Seven Ontario bishops and Cardinal Jose Sanchez, the prefect for the Congregation for the Clergy, were aware by 1993 that the secretary-general of the Pontifical Society for the Propagation of the Faith had committed sexual abuse, according to a February 1993 letter from the bishop of Pembroke (Ontario) to Canada’s apostolic nuncio.

At the time of Msgr. Bernard Prince’s 1991 appointment to the Pontifical Society for the Propagation of the Faith, Bishop Joseph Windle of Pembroke was aware that the priest had abused one boy. Nonetheless, he recalled in the 1993 letter that “while the charge against Fr. Prince was very serious,” he had not objected “to him being given another chance since it would remove him from the Canadian scene.”
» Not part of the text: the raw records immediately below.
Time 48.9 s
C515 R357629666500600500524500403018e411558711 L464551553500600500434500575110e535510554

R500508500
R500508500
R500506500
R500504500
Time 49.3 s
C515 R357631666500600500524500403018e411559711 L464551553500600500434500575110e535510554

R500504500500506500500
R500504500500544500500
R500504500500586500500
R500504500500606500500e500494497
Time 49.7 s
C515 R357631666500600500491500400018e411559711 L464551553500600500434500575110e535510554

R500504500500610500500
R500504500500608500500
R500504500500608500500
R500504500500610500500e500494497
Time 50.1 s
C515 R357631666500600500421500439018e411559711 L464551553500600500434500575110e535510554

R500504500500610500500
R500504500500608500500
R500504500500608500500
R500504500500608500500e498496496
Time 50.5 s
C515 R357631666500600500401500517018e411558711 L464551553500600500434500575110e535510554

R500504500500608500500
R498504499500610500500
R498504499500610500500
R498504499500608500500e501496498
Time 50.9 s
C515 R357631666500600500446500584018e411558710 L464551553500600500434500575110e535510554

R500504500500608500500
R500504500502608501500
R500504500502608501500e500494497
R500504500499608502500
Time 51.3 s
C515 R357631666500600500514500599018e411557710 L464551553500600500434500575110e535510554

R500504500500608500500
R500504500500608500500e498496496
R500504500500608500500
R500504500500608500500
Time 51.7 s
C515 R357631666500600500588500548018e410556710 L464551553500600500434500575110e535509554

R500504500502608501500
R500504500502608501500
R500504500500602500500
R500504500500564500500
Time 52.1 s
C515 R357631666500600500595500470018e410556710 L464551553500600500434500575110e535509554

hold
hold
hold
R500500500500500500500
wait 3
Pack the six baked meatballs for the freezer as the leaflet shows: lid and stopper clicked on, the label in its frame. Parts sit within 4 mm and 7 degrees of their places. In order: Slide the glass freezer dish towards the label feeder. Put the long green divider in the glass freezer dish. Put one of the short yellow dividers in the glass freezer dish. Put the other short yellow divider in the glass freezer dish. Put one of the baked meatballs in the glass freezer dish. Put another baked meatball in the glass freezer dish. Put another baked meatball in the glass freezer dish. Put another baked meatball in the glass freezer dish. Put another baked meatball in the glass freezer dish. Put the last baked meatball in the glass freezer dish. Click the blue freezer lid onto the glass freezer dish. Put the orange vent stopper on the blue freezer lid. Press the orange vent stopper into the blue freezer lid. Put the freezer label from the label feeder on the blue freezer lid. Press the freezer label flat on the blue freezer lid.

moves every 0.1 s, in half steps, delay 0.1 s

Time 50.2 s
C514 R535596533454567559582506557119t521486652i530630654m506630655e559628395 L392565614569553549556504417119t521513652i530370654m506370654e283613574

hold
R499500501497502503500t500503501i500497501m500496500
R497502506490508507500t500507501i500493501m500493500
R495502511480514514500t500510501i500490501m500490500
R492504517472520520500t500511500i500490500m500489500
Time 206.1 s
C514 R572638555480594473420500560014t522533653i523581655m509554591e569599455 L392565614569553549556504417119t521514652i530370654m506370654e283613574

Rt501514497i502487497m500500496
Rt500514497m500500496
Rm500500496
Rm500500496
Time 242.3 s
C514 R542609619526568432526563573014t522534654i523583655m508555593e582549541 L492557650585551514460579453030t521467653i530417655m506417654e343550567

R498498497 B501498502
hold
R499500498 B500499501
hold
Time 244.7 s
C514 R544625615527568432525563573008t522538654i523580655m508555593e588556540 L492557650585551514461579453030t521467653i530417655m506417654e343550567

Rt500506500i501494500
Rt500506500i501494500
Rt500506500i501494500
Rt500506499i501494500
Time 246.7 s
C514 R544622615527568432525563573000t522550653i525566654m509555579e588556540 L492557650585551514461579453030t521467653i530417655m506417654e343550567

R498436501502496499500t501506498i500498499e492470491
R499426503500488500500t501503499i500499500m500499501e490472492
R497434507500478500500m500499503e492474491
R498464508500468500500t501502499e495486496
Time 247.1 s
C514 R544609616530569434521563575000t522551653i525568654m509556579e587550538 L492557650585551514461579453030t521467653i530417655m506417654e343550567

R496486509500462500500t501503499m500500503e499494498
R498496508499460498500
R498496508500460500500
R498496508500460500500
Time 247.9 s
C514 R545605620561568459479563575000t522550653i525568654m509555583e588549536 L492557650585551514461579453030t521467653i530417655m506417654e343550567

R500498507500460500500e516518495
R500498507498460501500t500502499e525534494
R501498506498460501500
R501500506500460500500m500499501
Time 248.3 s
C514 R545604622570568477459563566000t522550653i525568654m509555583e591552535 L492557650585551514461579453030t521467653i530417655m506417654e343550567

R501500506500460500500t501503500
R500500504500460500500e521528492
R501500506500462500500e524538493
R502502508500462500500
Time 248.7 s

By 1993, however, Bishop Windle had become aware that there were four or five victims. In his letter to Archbishop Carlo Curis, who served as apostolic nuncio to Canada from 1990 to 1999, Bishop Windle urged that Father Prince not be given a papal honor or promoted to the episcopate, noting that such a move could prompt victims to speak out publicly.

Three months after he wrote the letter, Bishop Windle retired at age 75; he died in 1997. The Globe and Mail notes that Bishop Windle, contrary to the policy adopted by Canadian bishops in 1993, did not report the abuse to civil authorities.

Msgr. Prince continued to serve as secretary-general of the Pontifical Society for the Propagation of the Faith until 2004. Laicized by Pope Benedict in 2009, Prince is currently serving a four-year prison term after being convicted of sexually abusing 13 young men between 1964 and 1984. The victims were between 10 and 16 years old.